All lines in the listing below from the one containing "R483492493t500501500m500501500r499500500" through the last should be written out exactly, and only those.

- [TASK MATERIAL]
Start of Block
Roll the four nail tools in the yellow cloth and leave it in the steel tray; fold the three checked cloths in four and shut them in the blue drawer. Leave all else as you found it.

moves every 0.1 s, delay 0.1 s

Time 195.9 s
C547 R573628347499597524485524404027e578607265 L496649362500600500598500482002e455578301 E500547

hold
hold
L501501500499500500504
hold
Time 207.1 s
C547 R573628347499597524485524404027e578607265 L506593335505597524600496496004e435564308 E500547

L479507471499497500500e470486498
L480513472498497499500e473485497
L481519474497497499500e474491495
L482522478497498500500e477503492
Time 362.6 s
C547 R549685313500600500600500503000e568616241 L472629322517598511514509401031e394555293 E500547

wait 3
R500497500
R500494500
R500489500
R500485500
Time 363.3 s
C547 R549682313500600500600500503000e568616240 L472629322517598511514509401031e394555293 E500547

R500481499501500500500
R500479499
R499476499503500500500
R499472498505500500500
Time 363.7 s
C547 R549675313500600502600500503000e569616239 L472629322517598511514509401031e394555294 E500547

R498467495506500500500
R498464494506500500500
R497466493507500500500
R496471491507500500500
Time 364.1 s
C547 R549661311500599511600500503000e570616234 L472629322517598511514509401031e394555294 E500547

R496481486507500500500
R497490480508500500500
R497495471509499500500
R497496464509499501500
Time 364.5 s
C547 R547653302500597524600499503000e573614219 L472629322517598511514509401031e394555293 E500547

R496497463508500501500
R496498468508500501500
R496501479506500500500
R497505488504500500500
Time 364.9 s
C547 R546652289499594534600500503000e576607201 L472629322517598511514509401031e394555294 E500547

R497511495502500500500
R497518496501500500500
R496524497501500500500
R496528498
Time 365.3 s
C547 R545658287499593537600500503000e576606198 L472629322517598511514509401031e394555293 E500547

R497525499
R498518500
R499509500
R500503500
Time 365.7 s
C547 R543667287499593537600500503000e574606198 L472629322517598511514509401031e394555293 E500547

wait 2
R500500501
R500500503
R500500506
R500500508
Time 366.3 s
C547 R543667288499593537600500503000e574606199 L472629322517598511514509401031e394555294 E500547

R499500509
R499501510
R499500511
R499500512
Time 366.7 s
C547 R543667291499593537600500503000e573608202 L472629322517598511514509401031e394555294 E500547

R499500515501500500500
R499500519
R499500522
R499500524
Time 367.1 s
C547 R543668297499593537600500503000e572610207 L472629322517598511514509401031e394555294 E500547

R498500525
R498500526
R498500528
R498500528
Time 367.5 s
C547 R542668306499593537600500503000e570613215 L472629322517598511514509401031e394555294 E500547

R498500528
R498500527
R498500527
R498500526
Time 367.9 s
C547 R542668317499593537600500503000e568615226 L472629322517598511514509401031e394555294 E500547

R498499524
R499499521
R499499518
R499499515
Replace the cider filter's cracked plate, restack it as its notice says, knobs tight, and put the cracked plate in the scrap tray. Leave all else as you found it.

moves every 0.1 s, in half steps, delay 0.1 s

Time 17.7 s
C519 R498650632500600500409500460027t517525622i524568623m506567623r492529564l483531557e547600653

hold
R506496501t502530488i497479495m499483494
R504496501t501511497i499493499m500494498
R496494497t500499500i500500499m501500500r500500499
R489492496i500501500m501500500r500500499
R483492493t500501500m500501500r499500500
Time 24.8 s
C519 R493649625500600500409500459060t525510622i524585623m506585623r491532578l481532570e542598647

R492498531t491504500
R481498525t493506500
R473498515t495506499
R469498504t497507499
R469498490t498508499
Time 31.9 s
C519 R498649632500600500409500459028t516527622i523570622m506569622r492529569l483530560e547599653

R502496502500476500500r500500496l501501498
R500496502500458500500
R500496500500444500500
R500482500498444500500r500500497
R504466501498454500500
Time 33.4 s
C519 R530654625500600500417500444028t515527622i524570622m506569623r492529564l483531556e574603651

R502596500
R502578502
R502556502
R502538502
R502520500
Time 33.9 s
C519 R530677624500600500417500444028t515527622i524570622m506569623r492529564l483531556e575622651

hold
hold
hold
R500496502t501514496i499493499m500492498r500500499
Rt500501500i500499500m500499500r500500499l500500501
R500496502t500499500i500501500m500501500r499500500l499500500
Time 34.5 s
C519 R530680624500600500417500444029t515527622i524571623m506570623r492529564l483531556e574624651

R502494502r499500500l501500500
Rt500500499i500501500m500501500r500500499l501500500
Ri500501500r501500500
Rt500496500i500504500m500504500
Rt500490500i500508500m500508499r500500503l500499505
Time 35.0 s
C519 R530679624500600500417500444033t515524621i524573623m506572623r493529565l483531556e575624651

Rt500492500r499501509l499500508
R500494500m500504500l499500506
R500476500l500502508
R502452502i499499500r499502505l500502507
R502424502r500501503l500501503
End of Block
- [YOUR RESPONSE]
R483492493t500501500m500501500r499500500
Time 24.8 s
C519 R493649625500600500409500459060t525510622i524585623m506585623r491532578l481532570e542598647

R492498531t491504500
R481498525t493506500
R473498515t495506499
R469498504t497507499
R469498490t498508499
Time 31.9 s
C519 R498649632500600500409500459028t516527622i523570622m506569622r492529569l483530560e547599653

R502496502500476500500r500500496l501501498
R500496502500458500500
R500496500500444500500
R500482500498444500500r500500497
R504466501498454500500
Time 33.4 s
C519 R530654625500600500417500444028t515527622i524570622m506569623r492529564l483531556e574603651

R502596500
R502578502
R502556502
R502538502
R502520500
Time 33.9 s
C519 R530677624500600500417500444028t515527622i524570622m506569623r492529564l483531556e575622651

hold
hold
hold
R500496502t501514496i499493499m500492498r500500499
Rt500501500i500499500m500499500r500500499l500500501
R500496502t500499500i500501500m500501500r499500500l499500500
Time 34.5 s
C519 R530680624500600500417500444029t515527622i524571623m506570623r492529564l483531556e574624651

R502494502r499500500l501500500
Rt500500499i500501500m500501500r500500499l501500500
Ri500501500r501500500
Rt500496500i500504500m500504500
Rt500490500i500508500m500508499r500500503l500499505
Time 35.0 s
C519 R530679624500600500417500444033t515524621i524573623m506572623r493529565l483531556e575624651

Rt500492500r499501509l499500508
R500494500m500504500l499500506
R500476500l500502508
R502452502i499499500r499502505l500502507
R502424502r500501503l500501503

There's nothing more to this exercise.